Nasib baik ternyata belum berpihak kepada Indonesia. Timnas Indonesia harus menerima kekalahan setelah Rizki Ridho mendapatkan kartu merah dan gol bunuh diri dari Pratama Arhan yang membuat Uzbekistan unggul dengan skor akhir 2-0.
Angga, mahasiswa Undip Prodi Ekonomi Islam 2023, mengungkapkan perasaannya saat menonton pertandingan tersebut di Maskam.
“Saya sedih timnas kalah, tapi kita nonton bareng sama jamaah maskam itu bener-bener seru. Ketika timnas sempet nyetak gol, bener-bener kegirangan. Oh gini, rasanya selebrasi bareng temen yang lain. Cuma lagi-lagi, keputusan wasit VAR bikin sakit hati, “jelas Angga.
Meskipun Indonesia mengalami kekalahan di semifinal, harapan masih menyala untuk timnas dalam pertandingan merebut juara ketiga Piala AFC U-23. Pada perebutan juara ketiga, giliran Irak yang menjadi tantangan skuad Garuda Muda dalam laga tersebut.
Pada perebutan juara ketiga, BEM Fakultas Ilmu Budaya (FIB) Undip tidak ketinggalan menggelar acara nobar pada Kamis, (02/05). Acara nobar ini tak kalah ramai seperti sebelumnya, dengan dihadiri oleh berbagai kalangan mahasiswa yang antusias untuk menyaksikan pertandingan.

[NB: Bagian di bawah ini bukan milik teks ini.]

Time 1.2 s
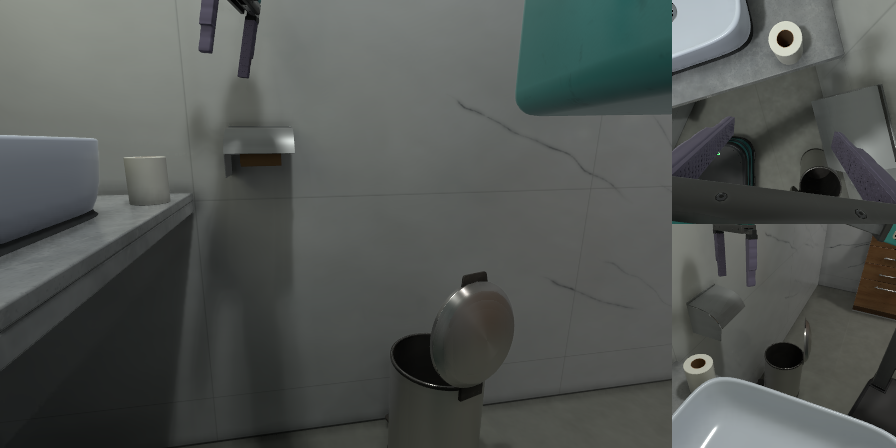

Mereka berharap timnas Indonesia berhasil memenangkan pertandingan tersebut dan mengamankan tiket untuk melaju ke Olimpiade Paris. Namun, perjuangan timnas Indonesia tak berjalan mulus. Pada babak pertama, pertandingan sengit terjadi antara timnas Indonesia melawan Irak dengan skor imbang 1-1. Meskipun berusaha keras, skor tetap bertahan hingga akhir babak kedua.
Wasit pun memutuskan untuk melanjutkan pertandingan dengan extra time selama 2×15 menit. Namun, pada 15 menit pertama, gawang timnas Indonesia berhasil ditembus sehingga Irak unggul menjadi 2-1. Meskipun timnas Indonesia berusaha keras mengejar ketertinggalan di 15 menit kedua, tetapi usaha mereka belum membuahkan hasil.
Dengan hasil akhir yang menunjukkan keunggulan Irak dengan skor 2-1, timnas Indonesia harus puas menempati posisi keempat pada Piala AFC U-23 2024. Meskipun demikian, prestasi ini tetap dianggap membanggakan bagi timnas Indonesia karena berhasil mencatat rekor baru dengan mencapai babak semifinal di Piala AFC U-23.
Seperti yang diungkapkan oleh Fariz Aditya, mahasiswa Prodi Sastra Indonesia 2023. Ia mengatakan bahwa timnas Indonesia sudah menorehkan prestasi gemilang pada Piala AFC U-23. Ia juga berharap timnas Indonesia dapat memenangkan pertandingan playoff agar dapat melaju ke Olimpiade Paris.
“Walaupun belum bisa memenangkan pertandingan, tetap bangga sama timnas Indonesia karena sudah sampai di babak ini. Tentunya ini prestasi yang membanggakan. Harapannya, semoga Indonesia dapat menang di playoff nanti dan melaju ke Olimpiade Paris,” ungkap Fariz.
Meskipun gagal mengamankan tiket Olimpiade Paris di perebutan juara ketiga, timnas Indonesia masih memiliki satu kesempatan lagi untuk mengantongi tiket tersebut. Pertandingan playoff antara Indonesia vs Guinea dijadwalkan pada Kamis, (9/5). Pertandingan ini akan menjadi penentuan apakah Indonesia dapat melaju ke Olimpiade Paris atau tidak. Masyarakat Indonesia tentunya memendam harapan besar agar timnas Indonesia mampu memenangkan pertandingan penentuan tersebut.